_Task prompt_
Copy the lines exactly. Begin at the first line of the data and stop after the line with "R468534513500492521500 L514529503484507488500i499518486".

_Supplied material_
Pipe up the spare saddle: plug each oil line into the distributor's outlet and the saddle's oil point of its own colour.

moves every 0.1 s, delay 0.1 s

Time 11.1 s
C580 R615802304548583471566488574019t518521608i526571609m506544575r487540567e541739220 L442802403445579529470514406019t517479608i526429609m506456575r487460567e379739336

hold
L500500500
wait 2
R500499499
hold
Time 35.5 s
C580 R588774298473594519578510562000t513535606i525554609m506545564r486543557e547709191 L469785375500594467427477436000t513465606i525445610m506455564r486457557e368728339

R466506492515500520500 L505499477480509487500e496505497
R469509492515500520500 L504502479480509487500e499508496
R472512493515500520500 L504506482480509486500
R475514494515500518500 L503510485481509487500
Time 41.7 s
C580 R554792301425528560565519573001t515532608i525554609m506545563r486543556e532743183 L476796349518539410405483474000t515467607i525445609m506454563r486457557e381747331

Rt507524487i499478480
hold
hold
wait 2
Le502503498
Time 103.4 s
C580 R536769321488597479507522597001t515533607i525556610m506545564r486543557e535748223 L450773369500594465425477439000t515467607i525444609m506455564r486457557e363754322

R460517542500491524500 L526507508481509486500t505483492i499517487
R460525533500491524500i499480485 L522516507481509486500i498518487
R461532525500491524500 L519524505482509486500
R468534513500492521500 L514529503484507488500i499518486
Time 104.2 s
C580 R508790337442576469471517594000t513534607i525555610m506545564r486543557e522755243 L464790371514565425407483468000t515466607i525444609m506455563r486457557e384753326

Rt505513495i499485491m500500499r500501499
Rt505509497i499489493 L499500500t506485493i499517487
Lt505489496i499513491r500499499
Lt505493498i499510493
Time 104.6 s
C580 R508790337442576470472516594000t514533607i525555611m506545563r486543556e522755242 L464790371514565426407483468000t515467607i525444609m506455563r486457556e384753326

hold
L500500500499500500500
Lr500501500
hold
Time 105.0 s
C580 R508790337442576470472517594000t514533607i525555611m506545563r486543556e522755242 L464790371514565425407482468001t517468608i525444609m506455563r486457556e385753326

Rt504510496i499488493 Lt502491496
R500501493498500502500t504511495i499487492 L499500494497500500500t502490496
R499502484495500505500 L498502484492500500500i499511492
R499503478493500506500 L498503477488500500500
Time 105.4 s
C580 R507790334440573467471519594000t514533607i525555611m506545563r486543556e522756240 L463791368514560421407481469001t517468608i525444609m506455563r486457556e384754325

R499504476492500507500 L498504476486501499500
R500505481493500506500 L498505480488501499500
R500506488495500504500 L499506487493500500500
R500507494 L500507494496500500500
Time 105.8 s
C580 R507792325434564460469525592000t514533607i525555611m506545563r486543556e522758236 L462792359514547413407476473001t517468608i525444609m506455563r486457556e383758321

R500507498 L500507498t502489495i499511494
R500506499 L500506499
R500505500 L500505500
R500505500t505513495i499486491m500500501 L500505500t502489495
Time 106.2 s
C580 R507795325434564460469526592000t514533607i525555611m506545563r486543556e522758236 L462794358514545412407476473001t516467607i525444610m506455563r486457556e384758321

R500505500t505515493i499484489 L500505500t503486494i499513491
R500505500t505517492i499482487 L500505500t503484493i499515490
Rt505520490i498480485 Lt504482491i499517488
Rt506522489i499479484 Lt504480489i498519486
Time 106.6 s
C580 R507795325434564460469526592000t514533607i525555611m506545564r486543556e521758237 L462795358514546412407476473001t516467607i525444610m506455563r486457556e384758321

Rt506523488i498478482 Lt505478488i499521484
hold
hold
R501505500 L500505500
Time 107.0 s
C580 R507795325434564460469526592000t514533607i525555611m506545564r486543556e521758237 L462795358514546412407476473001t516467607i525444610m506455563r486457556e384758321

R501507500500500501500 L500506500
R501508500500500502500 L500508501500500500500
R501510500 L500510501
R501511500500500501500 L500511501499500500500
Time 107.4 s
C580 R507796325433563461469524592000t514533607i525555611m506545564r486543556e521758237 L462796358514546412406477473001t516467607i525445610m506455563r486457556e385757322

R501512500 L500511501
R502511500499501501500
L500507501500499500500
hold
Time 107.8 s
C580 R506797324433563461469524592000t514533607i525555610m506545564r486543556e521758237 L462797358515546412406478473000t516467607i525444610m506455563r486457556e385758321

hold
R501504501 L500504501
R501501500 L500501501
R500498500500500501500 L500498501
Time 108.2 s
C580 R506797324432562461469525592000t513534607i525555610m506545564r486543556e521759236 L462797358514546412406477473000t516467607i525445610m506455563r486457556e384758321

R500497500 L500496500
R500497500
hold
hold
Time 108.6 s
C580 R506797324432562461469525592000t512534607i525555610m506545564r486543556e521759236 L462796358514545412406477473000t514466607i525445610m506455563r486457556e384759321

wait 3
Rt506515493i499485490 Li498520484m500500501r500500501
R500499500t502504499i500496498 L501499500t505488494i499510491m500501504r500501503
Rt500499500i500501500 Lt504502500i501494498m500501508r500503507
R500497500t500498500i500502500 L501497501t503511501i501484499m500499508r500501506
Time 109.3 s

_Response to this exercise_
Pipe up the spare saddle: plug each oil line into the distributor's outlet and the saddle's oil point of its own colour.

moves every 0.1 s, delay 0.1 s

Time 11.1 s
C580 R615802304548583471566488574019t518521608i526571609m506544575r487540567e541739220 L442802403445579529470514406019t517479608i526429609m506456575r487460567e379739336

hold
L500500500
wait 2
R500499499
hold
Time 35.5 s
C580 R588774298473594519578510562000t513535606i525554609m506545564r486543557e547709191 L469785375500594467427477436000t513465606i525445610m506455564r486457557e368728339

R466506492515500520500 L505499477480509487500e496505497
R469509492515500520500 L504502479480509487500e499508496
R472512493515500520500 L504506482480509486500
R475514494515500518500 L503510485481509487500
Time 41.7 s
C580 R554792301425528560565519573001t515532608i525554609m506545563r486543556e532743183 L476796349518539410405483474000t515467607i525445609m506454563r486457557e381747331

Rt507524487i499478480
hold
hold
wait 2
Le502503498
Time 103.4 s
C580 R536769321488597479507522597001t515533607i525556610m506545564r486543557e535748223 L450773369500594465425477439000t515467607i525444609m506455564r486457557e363754322

R460517542500491524500 L526507508481509486500t505483492i499517487
R460525533500491524500i499480485 L522516507481509486500i498518487
R461532525500491524500 L519524505482509486500
R468534513500492521500 L514529503484507488500i499518486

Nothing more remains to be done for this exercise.